Detours shies away from officially supporting the attachment of hooks to a running application. Of course, you are free to do it - but if you end up causing a random crash here or there, you can only blame yourself.

Mhook was meant to be able to set and remove hooks in running applications – after all, that’s what you need it for in the real world. It does its best to avoid overwriting code that might be under execution by another thread.

Detours supports transactional hooking and unhooking; that is, setting a bunch of hooks at the same time with an all-or-nothing approach. Hooks will only be set if all of them can be set, otherwise the library will roll back any changes made. Mhook does not do this.

Finally, Mhook is pretty lazy when it comes to managing memory for the trampolines it uses. Detours allocates blocks of memory as needed, and uses the resulting data area to store as many trampolines within as will fit. Mhook, on the other hand, uses one call to VirtualAlloc per hook being set. Every hook needs less than 100 bytes of storage so this is very wasteful, since VirtualAlloc ends up grabbing  64K from the process' virtual address space every time Mhook calls it. (Actual allocated memory will be a single page which is also quite wasteful.) In the end though, this probably does not really matter, unless you are setting a very large number of hooks in an application. Also, this is very easy to fix.

With that out of the way, if you’re still here, let’s delve into it.

Example: Hooking NtOpenProcess


It might be best to start off with a short code example that shows the library in action. The snippet below hooks NtOpenProcess. The code has been tested on x86 and x64 versions of XP and Vista.

//=========================================================================
#include "stdafx.h"
#include "mhook.h"

//=========================================================================
// Define _NtOpenProcess so we can dynamically bind to the function
//
typedef ULONG (WINAPI* _NtOpenProcess)(OUT PHANDLE ProcessHandle, 
	IN ACCESS_MASK AccessMask, IN PVOID ObjectAttributes, 
	IN PCLIENT_ID ClientId ); 


//=========================================================================
// Get the current (original) address to the function to be hooked
//
_NtOpenProcess TrueNtOpenProcess = (_NtOpenProcess)
	GetProcAddress(GetModuleHandle(L"ntdll"), "NtOpenProcess");

//=========================================================================
// This is the function that will replace NtOpenProcess once the hook 
// is in place
//
ULONG  WINAPI MyNtOpenProcess(OUT PHANDLE ProcessHandle, 
			  IN ACCESS_MASK AccessMask, 
			  IN PVOID ObjectAttributes, 
			  IN PCLIENT_ID ClientId )

{
	// do any processing here if needed
	// ...
	// punt the call to the the OS in the end
	return TrueNtOpenProcess(ProcessHandle, AccessMask, 
		ObjectAttributes, ClientId);

}

//=========================================================================
// This is how you go about putting the hook in place. When you're done,
// any calls to NtOpenProcess will be redirected to MyNtOpenProcess.

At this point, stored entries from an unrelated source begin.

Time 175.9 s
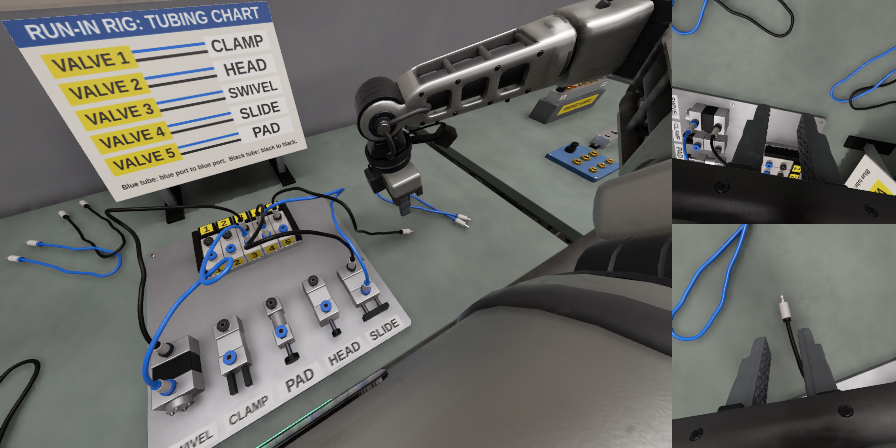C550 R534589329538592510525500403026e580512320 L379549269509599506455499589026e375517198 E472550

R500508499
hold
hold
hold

// If you need to access the original, unmodified API, call 
// TrueNtOpenProcess from your code, just like the hook function above does.
//
BOOL WINAPI SetHooksAndDoWork () {

    BOOL bHook = Mhook_SetHook((PVOID*)&TrueNtOpenProcess, 
			MyNtOpenProcess));

    // Minimalist error handling
    if (!bHook) return FALSE;

    // ... any calls to NtOpenProcess within this process are now

    // rerouted to MyNtOpenProcess.

    // For example, this call will end up in our hook function since
    // kernel32!OpenProcess just calls ntdll!NtOpenProcess internally
    HANDLE hProc = OpenProcess(PROCESS_ALL_ACCESS, FALSE,

    GetCurrentProcessId());
	
    // ...

    // This call will bypass the hook:
    // (parameter initialization omitted for brevity)
    TrueNtOpenProcess(&hProc, &accessMask, &objAttrs, &clientId);

    // ...

    // Remove the hook when we're done.
    return Mhook_Unhook((PVOID*)&TrueNtOpenProcess);

}

//=========================================================================

Overview


As you can see the library is pretty easy to use. It gets only slightly more complicated under the hood.

When hooking a Windows API function you determine the location of the function, change the page protection so the memory can be written to, modify the function so it jumps to your own code rather than doing its own thing (other processes that have this DLL loaded will be unaffected due to the OS’s copy-on-write mechanism) – and you’re done.

Code Injection


Mhook will not take care of code injection for you, and assumes that your code is already running in the target process. This is fairly easy to achieve. If you need more information on this topic, this is a good place to start.
Normally you’d do this from a DLL that you inject into the target process via any of the well-established methods: the AppInitDLLs registry key, using CreateRemoteThread, or even SetWindowsHookEx .  When the DLL is loaded, you set your API hook in DLL_PROCESS_ATTACH, and remove it in DLL_PROCESS_DETACH.

Of course you will need to do a bit of housekeeping, the most important aspect of which is ensuring that the original API will be available if and when you need it: for one, your replacement function will probably have to be able to access the original API.

So how exactly do we tie up the loose ends?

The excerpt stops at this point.